The details of Scott's death are still emerging, but what is known is that he had a singularly unique and high-profile career. The younger brother of Ridley Scott, he didn't get into feature filmmaking until he was in his 40s. Once he did, he became one of Hollywood's most sought-after action directors. On the occasion of his passing, I decided to take a look back at the entirety of his filmography, starting from the beginning.

The Hunger

The Hunger would be a different sort of film in almost anyone's filmography, but that a director overwhelmingly renowned for aggressively masculine action epics would begin his feature film career with a female-centric erotic horror tale grounded in the underground New Wave club scene of the early 80s is almost as extraordinarily bizarre as the movie itself.

Supposedly born of Scott's unsuccessful attempt to launch an Anne Rice adaptation, the film features French screen goddess Catherine Denuevre as a centuries-old vampire whose most recent consort (David Bowie) has recently succumbed to a rapid aging affliction. Susan Sarandon is a scientist investigating the goings-on connected to Denuevre who begins to suspect something strange is afoot ... but not before she's become the vampire's new lover.

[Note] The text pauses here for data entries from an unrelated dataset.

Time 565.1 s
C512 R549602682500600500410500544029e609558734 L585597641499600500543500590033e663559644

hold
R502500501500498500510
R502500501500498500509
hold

Keep in mind, this was 1983, so a pair of major star actresses hitting the sheets was pretty extraordinary and attention-getting in a time when it was rare to even hear the words "gay" or "lesbian" spoken on TV. (In the landmark documentary The Celluloid Closet, Sarandon laughed off the lascivious inquiries that followed her after the film by matter-of-factly explaining that "you don't have to be a lesbian to want to f*** Catherine Denuevre"). It was visually groundbreaking as well, layered in striking elements that would subsequently be ripped off by every MTV video of the early 80s.

Top Gun
Let me be honest: I don't really care for Top Gun. I get why people do, and I understand why it was such a big hit in its day. In many ways its the ultimate movie of the Reagan Years, as its entire plot exists as a solution to the problem of how to put all that gorgeous, expensive military technology we'd been ostensibly building up for a conflict with The Soviets - which was looking increasingly unlikely to actually happen - to good (cinematic) use.

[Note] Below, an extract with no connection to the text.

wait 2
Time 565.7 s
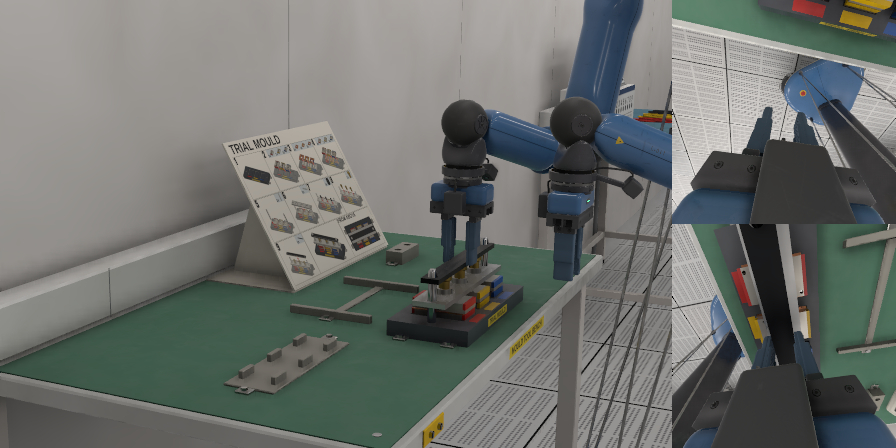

And yeah, that's what it is, basically: a by-the-book sports drama ported from the ball field to a (fictional) competition among top Air Force fighter-pilot recruits. Tom Cruise is the Troubled Young Man who could be The Best Ever if only he can overcome his Crippling Daddy Issues, Val Kilmer is his obsessive Rival With A Grudge, and the assembled cast preens about glowering homoerotically at oneanother until the plot contrives some actual bad guys to show up and resolve everyone's issues and somehwere a young Quentin Tarantino finds his destiny. (QT's career and Scott's would be almost supernaturally "linked" from there on out.)

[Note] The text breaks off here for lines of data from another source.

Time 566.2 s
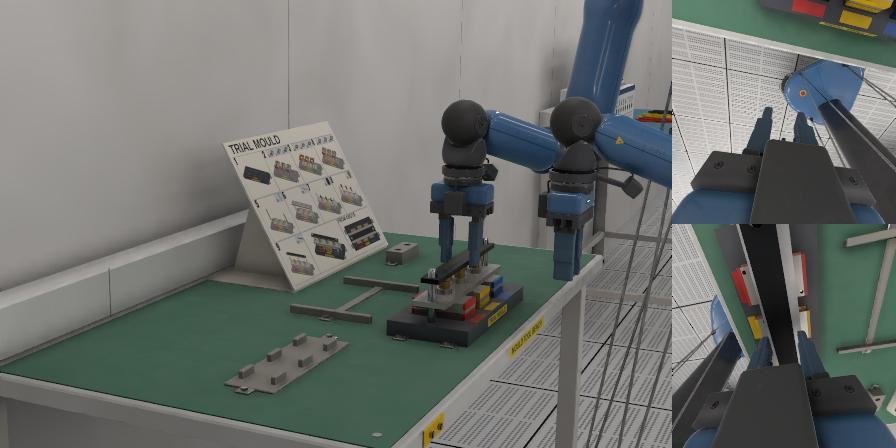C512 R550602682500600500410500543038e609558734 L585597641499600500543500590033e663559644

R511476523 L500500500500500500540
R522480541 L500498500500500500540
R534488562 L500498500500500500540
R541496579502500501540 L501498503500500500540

If nothing else, it's a testament to Scott's talent that he's able to elevate such ridiculous material into something that's still pretty memorable.

Beverly Hills Cop II

Jerry Bruckheimer may have brought Scott onto Top Gun because of The Hunger's slick visuals, but Top Gun's massive success taught everybody that the director had a direct line into the overblown adolescent machismo that was becoming the 80s zeitgeist and landed him in the director's chair for this follow-up to the Eddie Murphy fish out of water action/comedy.

The result is an incredibly divisive film, the action and violence ramped up far beyond the original and executed in a hyper-real, oversaturated sheen that at the time was more familiar in horror movies. The bad guys, meanwhile, scheme and act like something out of a Batman comic. To this day, some consider it a betrayal of the first film, while others contend it remains one of the most influential 80s action flicks.